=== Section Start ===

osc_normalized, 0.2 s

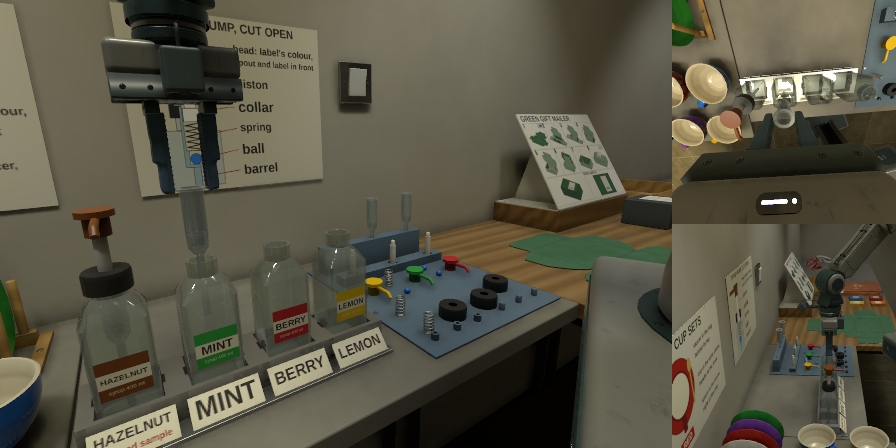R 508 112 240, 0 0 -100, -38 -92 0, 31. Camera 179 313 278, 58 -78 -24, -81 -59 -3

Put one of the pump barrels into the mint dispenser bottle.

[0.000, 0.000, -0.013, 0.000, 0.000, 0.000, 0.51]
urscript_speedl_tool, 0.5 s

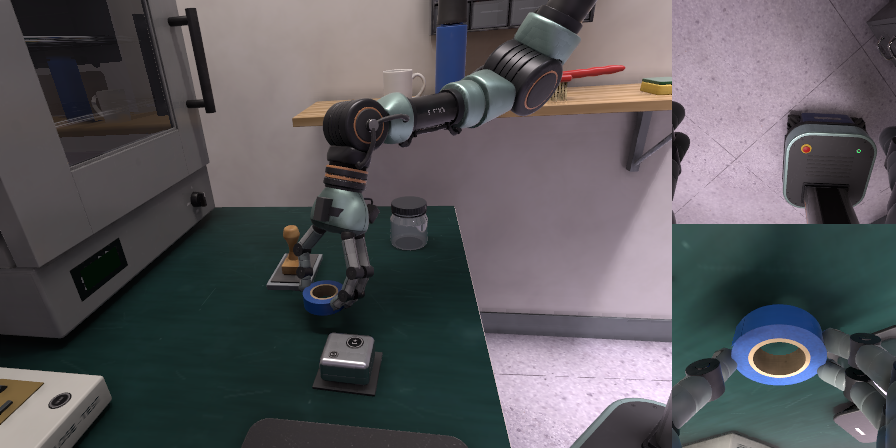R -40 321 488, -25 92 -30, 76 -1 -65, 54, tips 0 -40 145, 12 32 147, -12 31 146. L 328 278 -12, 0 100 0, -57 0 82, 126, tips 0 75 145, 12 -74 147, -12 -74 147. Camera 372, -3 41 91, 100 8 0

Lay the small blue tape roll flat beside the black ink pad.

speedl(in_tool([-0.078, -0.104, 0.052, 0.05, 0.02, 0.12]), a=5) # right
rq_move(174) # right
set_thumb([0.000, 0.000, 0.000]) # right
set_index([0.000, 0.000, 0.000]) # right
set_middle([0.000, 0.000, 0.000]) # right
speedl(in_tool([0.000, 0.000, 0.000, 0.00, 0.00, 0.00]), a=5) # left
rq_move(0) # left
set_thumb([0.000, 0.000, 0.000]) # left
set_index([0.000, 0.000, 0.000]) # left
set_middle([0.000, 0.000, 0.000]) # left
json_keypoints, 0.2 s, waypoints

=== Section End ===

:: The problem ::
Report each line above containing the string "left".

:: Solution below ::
speedl(in_tool([0.000, 0.000, 0.000, 0.00, 0.00, 0.00]), a=5) # left
rq_move(0) # left
set_thumb([0.000, 0.000, 0.000]) # left
set_index([0.000, 0.000, 0.000]) # left
set_middle([0.000, 0.000, 0.000]) # left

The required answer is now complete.